1 F.3d 596, 1993 U.S. App. LEXIS 20096, 1993 WL 289849
CourtCourt of Appeals for the Seventh Circuit
DecidedAugust 4, 1993
Docket92-3429
StatusPublished
Cited by20 cases

This text of 1 F.3d 596 (United States v. Grazino Baker) is published on Counsel Stack Legal Research, covering Court of Appeals for the Seventh Circuit primary law. Counsel Stack provides free access to over 12 million legal documents including statutes, case law, regulations, and constitutions.

Bluebook
United States v. Grazino Baker, 1 F.3d 596, 1993 U.S. App. LEXIS 20096, 1993 WL 289849 (7th Cir. 1993).

Opinion

FLAUM, Circuit Judge.

In early September, 1990, Keith Davis and Benjamin “Buster” Awousa flew from New York to St. Louis to meet with Grazino Baker. Awousa wanted to evaluate the possibility of distributing cocaine through Baker in *597 the St. Louis area. During this initial visit, Awousa obtained a CyberTel beeper for Baker. At Awousa’s behest, Davis returned to St. Louis a second time on September 29. He brought 10 to 14 ounces of cocaine along for Baker to distribute. Baker picked up Davis at the airport and drove him to the Drury Inn of Fairview Heights, Illinois, where Baker had reserved separate rooms on separate floors .for himself and Davis.

Because Baker had lined up customers in advance, he and Davis began to weigh and prepare ounce packets of cocaine in Davis’s room at the Drury Inn. Baker also took drug orders by beeper during this period. Once three or four orders had been prepared, Baker left to deliver the cocaine. After Baker left, Davis hid the remaining cocaine in the air conditioning unit in his room. According to Davis, he was expected to return $1200 per ounce of cocaine to Awousa in New York. The following morning, Baker turned over approximately $3900 to Davis.

While the two men prepared to leave Davis’s room to get breakfast, Baker gave Davis a .38 caliber gun for protection. Baker himself was packing a 9 millimeter pistol. Having been tipped off, the police were staking out the Drury Inn. As the car carrying Baker and Davis left the motel and pulled onto the highway, the police signaled the car to stop. Baker, who was driving, took off, and a high-speed chase ensued. After Baker’s car suffered a blow out, Baker fled on foot while the police apprehended Davis. Although Baker escaped arrest at that time, the police did find his identification card, shirt and beeper about one block from the car. Subsequent to Davis’s arrest, the police searched the two rooms at the Drury Inn. They recovered $3900 in cash, 262.2 grams of cocaine in the air conditioner, and an additional 8.2 grams elsewhere in the room. At the time of this search, Baker’s companion Bernette Johnston was spotted leaving Baker’s room at the Drury Inn with a bag of his belongings. Among his possessions, the police recovered approximately $1000 that she had attempted to remove from Baker’s motel room.

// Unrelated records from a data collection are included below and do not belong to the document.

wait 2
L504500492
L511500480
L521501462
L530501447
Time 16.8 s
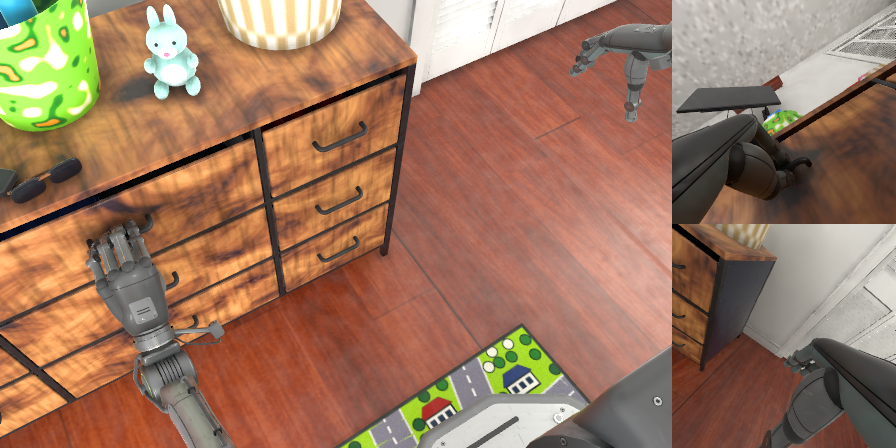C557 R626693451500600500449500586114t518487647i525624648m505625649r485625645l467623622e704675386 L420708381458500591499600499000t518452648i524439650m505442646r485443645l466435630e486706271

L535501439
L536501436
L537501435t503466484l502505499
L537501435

A jury found Baker guilty of conspiracy to possess with intent to distribute. Following the trial, Baker unsuccessfully moved for a new trial on the basis of newly discovered evidence. After being sentenced, he brought this appeal.

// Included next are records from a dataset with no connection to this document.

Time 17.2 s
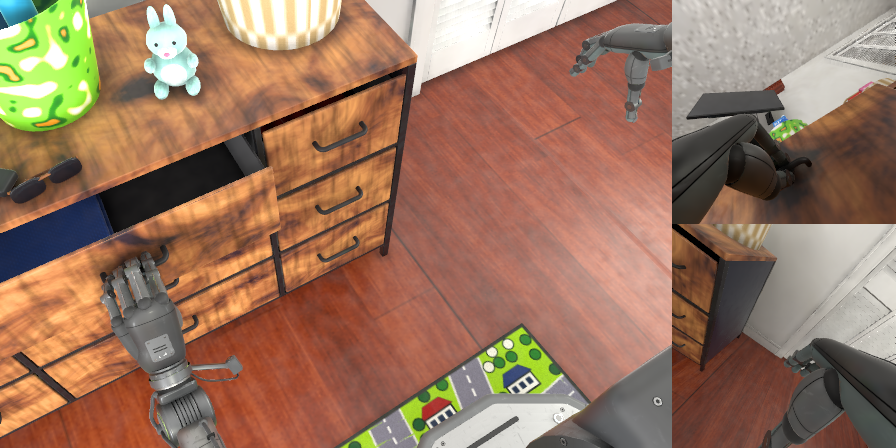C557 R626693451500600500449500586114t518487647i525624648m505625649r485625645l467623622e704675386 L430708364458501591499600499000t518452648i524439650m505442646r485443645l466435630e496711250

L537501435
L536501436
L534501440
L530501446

In his first argument, Baker maintains that at most the government proved a buyer-seller relationship, which falls short of showing a conspiracy to distribute. See United States v. Townsend, 924 F.2d 1385, 1394 (7th Cir.1991). After wrestling with the question of what constitutes sufficient evidence of a conspiracy to distribute, this court has embraced a standard requiring “proof of an agreement to commit a crime other than the crime that consists of the sale itself,” United States v. Lechuga, 994 F.2d 346, 347 (7th Cir.1993) (en banc) (plurality opinion). In other words, there must be facts in evidence in addition to a sale for resale from which proof of a conspiracy to distribute can be inferred. See generally United States v. Goines, 988 F.2d 750, 759 (7th Cir.1993) (evidence of cooperation and mutual benefit); United States v. Saunders, 973 F.2d 1354, 1360 (7th Cir.1992) (single consignment transaction is evidence of conspiracy), cert. denied, — U.S. -, 113 S.Ct. 1026, 122 L.Ed.2d 171 (1993); United States v. Blankenship, 970 F.2d 283, 286-89 (7th Cir.1992) (discussing “line of demarcation” between sale and conspiracy). A number of such facts are present here. As the circumstances surrounding this ease demonstrate, Baker contemplated more than a single buy-sell transaction with Davis (and his supplier Awousa). For example, after Baker received orders via his pager, Davis fronted the cocaine to Baker, who later returned with money from his customers. This sort of credit transaction is strong evidence of membership in a conspiracy. See Blankenship, 970 F.2d at 287. • Moreover, the fact that this deal happened to be their first does not undermine numerous. other indicia that further deals were contemplated by these men. Accordingly, viewing the abundant evidence in the light most favorable to the government reasonably leads to the inference that Baker had agreed to and prepared for ongoing cocaine distribution with Davis and Awousa.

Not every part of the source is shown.